If you want to simply run the UHF pipeline and post-calibration notebooks on Ilifu, you can skip to Processing UHF data on Ilifu with museek_run_process_uhf_band Script and Running the Notebook with museek_run_notebook Script

The MuSEEK package has been developed at the Centre for Radio Cosmology at the University of the Western Cape and at the Jodrell Bank Centre for Astrophysics at UoM. It is inspired by SEEK, developed by the Software Lab of the Cosmology Research Group of the ETH Institute of Astronomy.

The development is coordinated on GitHub and contributions are welcome.

Table of Contents

Installation

General Use

If you only need to run pre-existing MuSEEK pipeline or notebooks with no need for additional codes or pipelines development, there are two simple installation options.

1. Pre-configured Python virtual Environment on Ilifu

If you are on Ilifu, you can use the shared meerklass Python virtual environment that has been pre-configed with most MeerKLASS-related Python modules, including MuSEEK, as well as other modules that you might ever need. Simply source the activation file as below.

source /idia/projects/meerklass/virtualenv/meerklass/bin/activate

If you need any other modules installed in this shared environment, please contact Boom (@piyanatk).

2. Manual installation directly from GitHub

You will need python>=3.10,<3.13 and pip for this.

Then you can simply do

pip install git+https://github.com/meerklass/museek.git

This will install the latest version of MuSEEK that has been released on the GitHub repository.

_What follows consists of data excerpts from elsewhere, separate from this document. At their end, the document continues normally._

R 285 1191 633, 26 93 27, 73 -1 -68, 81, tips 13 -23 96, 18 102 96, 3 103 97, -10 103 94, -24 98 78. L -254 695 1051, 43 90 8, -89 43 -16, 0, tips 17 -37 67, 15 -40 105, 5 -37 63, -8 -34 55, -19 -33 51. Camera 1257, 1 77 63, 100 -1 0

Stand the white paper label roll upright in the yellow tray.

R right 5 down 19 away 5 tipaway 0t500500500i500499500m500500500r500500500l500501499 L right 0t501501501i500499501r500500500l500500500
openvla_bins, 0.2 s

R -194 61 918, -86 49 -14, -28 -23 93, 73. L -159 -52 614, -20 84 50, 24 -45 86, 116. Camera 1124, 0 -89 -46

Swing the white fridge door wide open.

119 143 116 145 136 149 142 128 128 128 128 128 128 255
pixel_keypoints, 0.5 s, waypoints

You will probably want to do this inside a Python virtual environment. Read the next section for details.

Development Setup

If you need to develop new features, plugins or pipelines, or make modification to MuSEEK, you will have to setup your own Python virtual environment and manually install MuSEEK, preferably in editing mode. Please follow the guide below and also check Contributing section.

1. Setup a Python Virtual Environment

On Ilifu, the virtualenv command can be used although you may also use other tools (e.g. conda or venv).

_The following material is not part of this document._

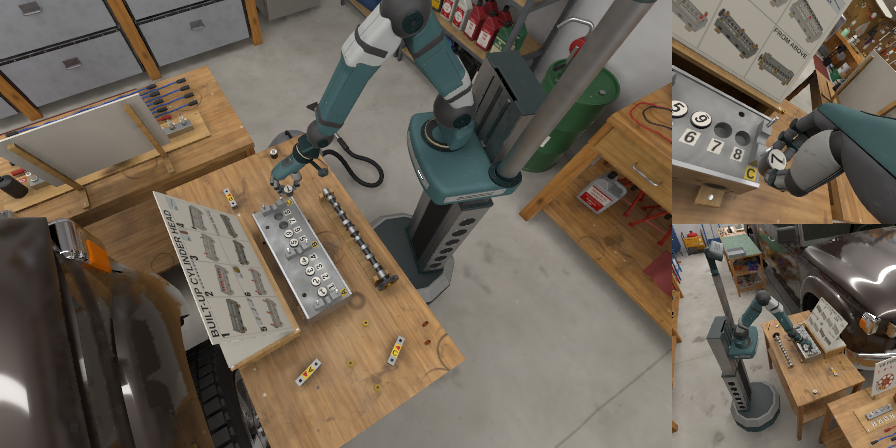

module load python/3.10.16
virtualenv /path/to/virtualenv/museek

This will create a virtual environment named "museek" at the specified path. The environment can then be activated with,

source /path/to/virtualenv/museek/bin/activate

You will see that your command prompt is being prepended with the name of the virtual environment,

(museek) $

It is a good idea to check that you are using Python in the virtual environment at this point

which python
# Should return /path/to/virtualenv/museek/bin/python

Installing MuSEEK required pip, so it is a good time to upgrade it now.

python -m pip install --upgrade pip

You are now ready to install MuSEEK.

2. Manually install MuSEEK in editable mode

First, clone the package,

git clone git+https://github.com/meerklass/museek.git

MuSEEK can then be installed with pip. It is recommended that that package is installed with --editable (or short-handed as -e) flag when developing new features as all changes will be reflected without having to re-install the package.

cd museek
python -m pip install -e .[test,dev]

The [test,dev] option tells pip to install all optional dependencies, including for unit testing (test) and development tools (dev). This will also install pre-commit and ruff to help with code formatting.

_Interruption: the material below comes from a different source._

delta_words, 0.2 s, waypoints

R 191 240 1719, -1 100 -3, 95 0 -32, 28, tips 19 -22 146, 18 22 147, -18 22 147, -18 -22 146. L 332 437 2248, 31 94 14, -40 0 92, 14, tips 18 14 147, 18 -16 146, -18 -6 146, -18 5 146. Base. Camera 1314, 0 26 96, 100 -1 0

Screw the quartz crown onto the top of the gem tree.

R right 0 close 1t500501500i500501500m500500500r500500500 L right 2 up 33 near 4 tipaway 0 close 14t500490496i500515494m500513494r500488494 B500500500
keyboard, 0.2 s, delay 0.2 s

Using MuSEEK in a Jupyter Notebook

If you want to use MuSEEK on one of the Jupyter nodes on Ilifu (or local Jupyter installation) or run the data inspection notebooks with the museek_run_notebook script, you will have to additionally install MuSEEK as Jupyter kernel. After completing the standard installation above, do:

python -m pip install ipykernel
python -m ipykernel install --name "museek_kernel" --user

museek_kernel should now be selectable from Jupyter (may need refreshing).

Available Commands

Installing MuSEEK will install the museek command and console scripts museek_run_process_uhf_band and museek_run_notebook.

which museek
# should return /path/to/virtualenv/museek/bin/museek

which museek_run_process_uhf_band
# should return /path/to/virtualenv/museek/bin/museek_run_process_uhf_band

which museek_run_notebook
# should return /path/to/virtualenv/museek/bin/museek_run_notebook

The following sections describe how they work.

Running A Pipeline

A MuSEEK pipeline usually consits of several plugins defined in the museek/plugin.

Running a pipeline requires a configuration file, which define the order of the plugins to run and their parameters.

The configuration files must be in museek/config path of this package. These configuration files will likely need to be edited (and thus the reason that the package should be installed with --editable flag).

Several pipeline have been defined. Notably, there is one for a demo purpose, and ones for L band and UHF band data processing.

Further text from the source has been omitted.